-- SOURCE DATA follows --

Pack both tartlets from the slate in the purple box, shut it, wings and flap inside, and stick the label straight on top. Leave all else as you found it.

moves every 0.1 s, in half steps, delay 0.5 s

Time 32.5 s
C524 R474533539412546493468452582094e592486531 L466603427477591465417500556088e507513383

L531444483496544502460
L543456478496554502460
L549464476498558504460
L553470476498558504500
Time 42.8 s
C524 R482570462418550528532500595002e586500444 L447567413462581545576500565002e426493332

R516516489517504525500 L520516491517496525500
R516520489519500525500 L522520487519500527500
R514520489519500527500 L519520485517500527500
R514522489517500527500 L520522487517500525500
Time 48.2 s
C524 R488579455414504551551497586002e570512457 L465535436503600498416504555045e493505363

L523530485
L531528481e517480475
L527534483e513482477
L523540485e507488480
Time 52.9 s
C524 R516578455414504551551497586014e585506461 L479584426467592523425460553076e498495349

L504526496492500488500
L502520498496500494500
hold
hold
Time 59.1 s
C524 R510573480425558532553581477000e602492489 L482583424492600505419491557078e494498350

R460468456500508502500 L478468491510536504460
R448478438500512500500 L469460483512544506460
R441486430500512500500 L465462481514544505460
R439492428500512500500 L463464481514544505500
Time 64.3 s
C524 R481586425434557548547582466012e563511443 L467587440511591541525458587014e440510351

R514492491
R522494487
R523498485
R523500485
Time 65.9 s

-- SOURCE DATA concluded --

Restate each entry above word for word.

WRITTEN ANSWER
Pack both tartlets from the slate in the purple box, shut it, wings and flap inside, and stick the label straight on top. Leave all else as you found it.

moves every 0.1 s, in half steps, delay 0.5 s

Time 32.5 s
C524 R474533539412546493468452582094e592486531 L466603427477591465417500556088e507513383

L531444483496544502460
L543456478496554502460
L549464476498558504460
L553470476498558504500
Time 42.8 s
C524 R482570462418550528532500595002e586500444 L447567413462581545576500565002e426493332

R516516489517504525500 L520516491517496525500
R516520489519500525500 L522520487519500527500
R514520489519500527500 L519520485517500527500
R514522489517500527500 L520522487517500525500
Time 48.2 s
C524 R488579455414504551551497586002e570512457 L465535436503600498416504555045e493505363

L523530485
L531528481e517480475
L527534483e513482477
L523540485e507488480
Time 52.9 s
C524 R516578455414504551551497586014e585506461 L479584426467592523425460553076e498495349

L504526496492500488500
L502520498496500494500
hold
hold
Time 59.1 s
C524 R510573480425558532553581477000e602492489 L482583424492600505419491557078e494498350

R460468456500508502500 L478468491510536504460
R448478438500512500500 L469460483512544506460
R441486430500512500500 L465462481514544505460
R439492428500512500500 L463464481514544505500
Time 64.3 s
C524 R481586425434557548547582466012e563511443 L467587440511591541525458587014e440510351

R514492491
R522494487
R523498485
R523500485
Time 65.9 s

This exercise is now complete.